Frequent tablet moves between nodes

YDB automatically balances the load by moving tablets from overloaded nodes to other nodes. This process is managed by Hive. When Hive moves tablets, queries affecting those tablets might experience increased latencies while they wait for the tablet to get initialized on the new node.

YDB considers usage of the following hardware resources for balancing nodes:

  • CPU
  • Memory
  • Network
  • Counter

Autobalancing occurs in the following cases:

  • Imbalanced Hardware Resource Usage

    YDB uses the Scatter metric to evaluate the balance of hardware resource usage. For more details on the Scatter metric's calculation logic and balancing triggers, see the Resource Usage Imbalance section.

  • Overloaded nodes (CPU and memory usage)

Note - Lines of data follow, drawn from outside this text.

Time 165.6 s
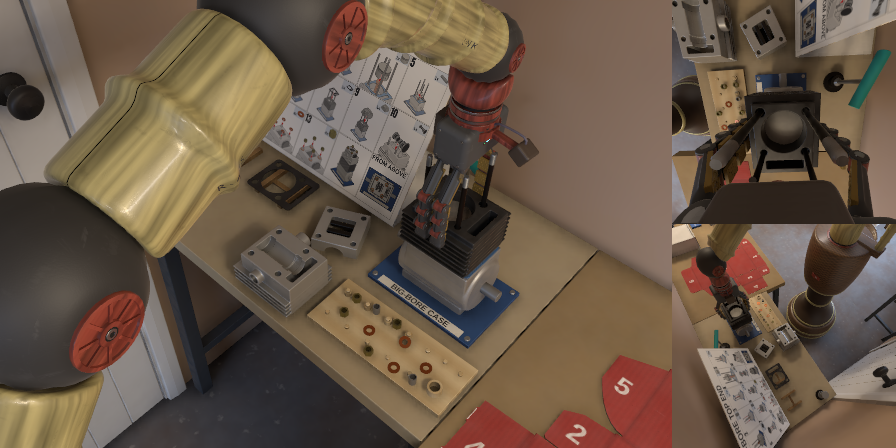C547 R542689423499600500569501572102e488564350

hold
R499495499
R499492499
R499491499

    Hive initiates balancing in case of a significant load asymmetry (for example, > 90% on one node and < 70% on another). Learn more here: Node Overload.

  • Uneven distribution of database objects

    For tablets with no explicit resource consumption, Hive uses a fake Counter resource to ensure their even distribution. Balancing is triggered if this distribution becomes skewed. Learn more: Even Distribution for a Specific Object.

Diagnostics

  1. See if the Tablets moved by Hive chart in the DB status Grafana dashboard shows any spikes.

     This chart displays the time-series data for the number of tablets moved per second.
    
  2. See the Hive balancer stats.

    1. Open Embedded UI.

    2. Click Developer UI in the upper right corner of the Embedded UI.

    3. In the Developer UI, navigate to Tablets > Hive > App.

      See the balancer stats in the upper right corner.

      cpu balancer

    4. Additionally, to see the recently moved tablets, click the Balancer button.

      The Balancer window will appear. The list of recently moved tablets is displayed in the Latest tablet moves section.

Recommendations

Adjust Hive balancer settings:

  1. Open Embedded UI.

  2. Click Developer UI in the upper right corner of the Embedded UI.

  3. In the Developer UI, navigate to Tablets > Hive > App.

  4. Click Settings.

  5. To reduce the likelihood of overly frequent balancing, increase the following Hive balancer thresholds:

    Parameter

    Description

    Default value

    MinCounterScatterToBalance

    The threshold for the counter scatter value. When this value is reached, Hive starts balancing the load.

    0.02

    MinCPUScatterToBalance

    The threshold for the CPU scatter value. When this value is reached, Hive starts balancing the load.

    0.5

    MinMemoryScatterToBalance

    The threshold for the memory scatter value. When this value is reached, Hive starts balancing the load.

    0.5

    MinNetworkScatterToBalance

    The threshold for the network scatter value. When this value is reached, Hive starts balancing the load.

    0.5

    MaxNodeUsageToKick

    The threshold for the node resource usage. When this value is reached, Hive starts emergency balancing.

    0.9

    ObjectImbalanceToBalance

    The threshold for the database object imbalance metric.

    0.02

    Note

    These parameters use relative values, where 1.0 represents 100% and effectively disables balancing. If the total hardware resource value can exceed 100%, adjust the ratio accordingly.

Counter - a fake resource representing a count of tablets of a certain type on a node, used to ensure such tablets are distributed evenly across nodes.